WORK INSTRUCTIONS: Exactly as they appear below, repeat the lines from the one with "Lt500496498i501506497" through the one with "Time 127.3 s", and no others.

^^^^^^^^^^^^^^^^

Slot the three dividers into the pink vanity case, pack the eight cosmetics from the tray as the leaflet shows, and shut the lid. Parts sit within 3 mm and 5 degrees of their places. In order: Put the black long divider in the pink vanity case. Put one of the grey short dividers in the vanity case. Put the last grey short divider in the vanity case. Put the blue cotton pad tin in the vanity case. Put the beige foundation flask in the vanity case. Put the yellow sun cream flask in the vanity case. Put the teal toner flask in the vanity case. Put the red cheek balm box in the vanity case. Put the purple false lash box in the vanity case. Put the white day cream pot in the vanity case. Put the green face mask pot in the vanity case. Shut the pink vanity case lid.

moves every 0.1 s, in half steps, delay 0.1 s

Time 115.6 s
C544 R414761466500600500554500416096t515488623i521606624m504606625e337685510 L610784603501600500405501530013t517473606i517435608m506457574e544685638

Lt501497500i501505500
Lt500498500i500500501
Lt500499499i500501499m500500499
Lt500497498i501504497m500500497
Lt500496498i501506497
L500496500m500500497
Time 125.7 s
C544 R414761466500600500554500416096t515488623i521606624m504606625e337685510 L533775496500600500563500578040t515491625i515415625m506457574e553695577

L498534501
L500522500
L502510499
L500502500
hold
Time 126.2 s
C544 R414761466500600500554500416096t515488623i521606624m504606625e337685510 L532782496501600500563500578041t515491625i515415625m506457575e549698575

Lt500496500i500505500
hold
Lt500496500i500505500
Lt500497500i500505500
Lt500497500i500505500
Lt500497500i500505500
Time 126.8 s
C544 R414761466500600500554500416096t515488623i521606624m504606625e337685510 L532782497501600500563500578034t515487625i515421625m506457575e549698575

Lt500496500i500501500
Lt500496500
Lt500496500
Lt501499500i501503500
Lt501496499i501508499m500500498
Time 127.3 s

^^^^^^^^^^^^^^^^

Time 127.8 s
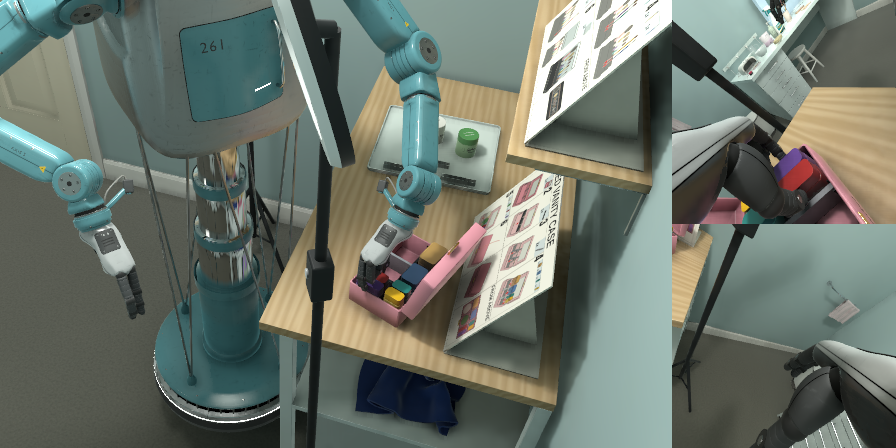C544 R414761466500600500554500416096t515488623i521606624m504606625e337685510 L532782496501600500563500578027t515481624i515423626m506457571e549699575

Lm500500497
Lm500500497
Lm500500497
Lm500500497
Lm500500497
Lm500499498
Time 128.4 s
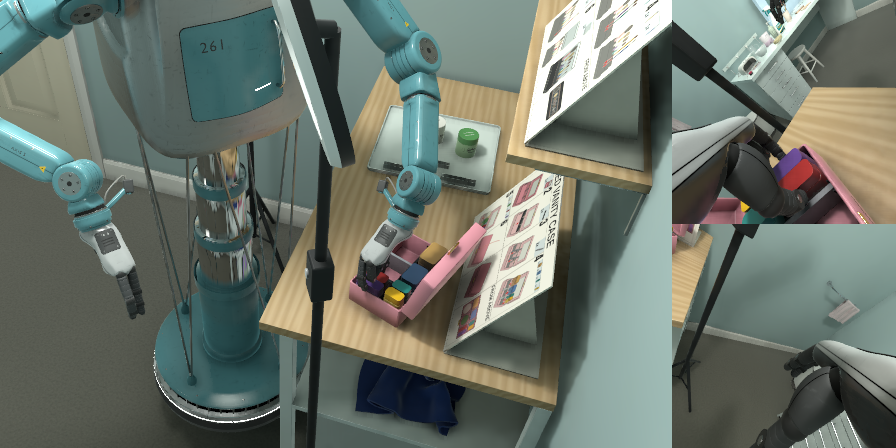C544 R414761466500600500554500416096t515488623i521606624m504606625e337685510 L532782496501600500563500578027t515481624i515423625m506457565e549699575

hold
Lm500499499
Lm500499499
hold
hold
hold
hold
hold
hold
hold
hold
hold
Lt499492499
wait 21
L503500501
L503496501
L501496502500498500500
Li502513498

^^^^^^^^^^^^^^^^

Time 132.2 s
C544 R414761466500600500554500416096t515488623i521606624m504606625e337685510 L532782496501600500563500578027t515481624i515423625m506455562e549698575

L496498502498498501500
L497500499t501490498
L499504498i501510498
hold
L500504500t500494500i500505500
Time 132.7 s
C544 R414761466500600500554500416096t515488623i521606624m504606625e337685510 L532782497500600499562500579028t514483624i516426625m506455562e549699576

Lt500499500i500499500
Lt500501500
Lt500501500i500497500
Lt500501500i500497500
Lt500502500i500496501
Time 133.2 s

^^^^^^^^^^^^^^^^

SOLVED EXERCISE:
Lt500496498i501506497
L500496500m500500497
Time 125.7 s
C544 R414761466500600500554500416096t515488623i521606624m504606625e337685510 L533775496500600500563500578040t515491625i515415625m506457574e553695577

L498534501
L500522500
L502510499
L500502500
hold
Time 126.2 s
C544 R414761466500600500554500416096t515488623i521606624m504606625e337685510 L532782496501600500563500578041t515491625i515415625m506457575e549698575

Lt500496500i500505500
hold
Lt500496500i500505500
Lt500497500i500505500
Lt500497500i500505500
Lt500497500i500505500
Time 126.8 s
C544 R414761466500600500554500416096t515488623i521606624m504606625e337685510 L532782497501600500563500578034t515487625i515421625m506457575e549698575

Lt500496500i500501500
Lt500496500
Lt500496500
Lt501499500i501503500
Lt501496499i501508499m500500498
Time 127.3 s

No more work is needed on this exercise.